If the confidence intervals overlap, it is still possible that the estimates are significantly different. If they do not overlap, then they are significantly different. With this in mind, also note that splitting the dataset on the binary variable is not a great idea because you are losing statistical power. The more unbalanced the groups are (many more 0s than 1s or vice versa, or where the two groups have very different variances), the bigger this problem becomes.
Let's look at a simple example, where the variable is statistically significant, but splitting on the variable results in overlapping confidence intervals:
set.seed(9876)
N <- 1000
x <- rbinom(N, 1, 0.2)
y <- 0 + x + rnorm(N, 0, 6)
dt <- data.frame(y, as.factor(x))
m0 <- lm(y ~ x, data = dt)
summary(m0)
This produces:
Coefficients:
Estimate Std.

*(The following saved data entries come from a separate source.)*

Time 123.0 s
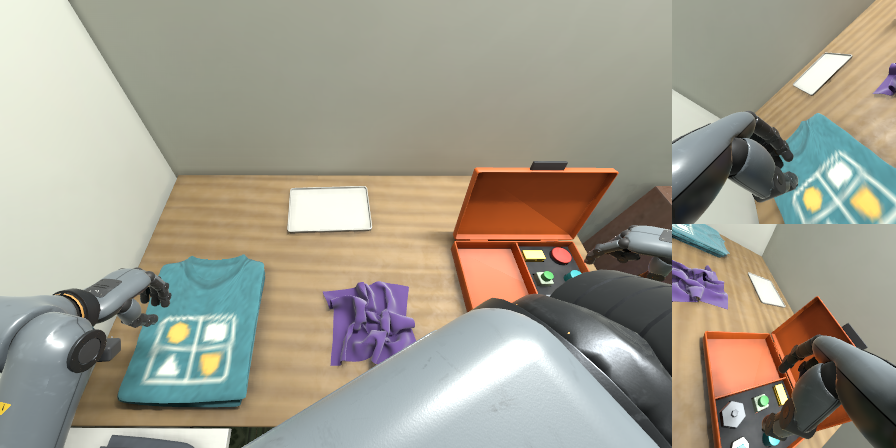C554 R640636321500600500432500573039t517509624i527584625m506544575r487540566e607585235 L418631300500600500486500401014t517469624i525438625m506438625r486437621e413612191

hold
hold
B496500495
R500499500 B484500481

Error t value Pr(>|t|)
(Intercept) -0.0967 0.2116 -0.457 0.6478
x 1.0216 0.4767 2.143 0.0324 *
So x
is significant at the 5% level.
Now, we split the data, as suggested in the OP and form confidence intervals for the response variable:
dt1 <- subset(dt, x == 0)
dt2 <- subset(dt, x == 1)
m1 <- lm(y ~ 1, data = dt1)
m2 <- lm(y ~ 1, data = dt2)
lapply(list(m1, m2), confint)
which produces:
[[1]]
2.5 % 97.5 %
(Intercept) -0.5180074 0.3246138
[[2]]
2.5 % 97.5 %
(Intercept) 0.1338219 1.715985
As these intervals overlap, we cannot conclude anything about statistical significance. This is equivalent to not rejecting the null hypothesis that the means of the two groups are equal.
So, it is better to use the t-test from the model that includes all the data.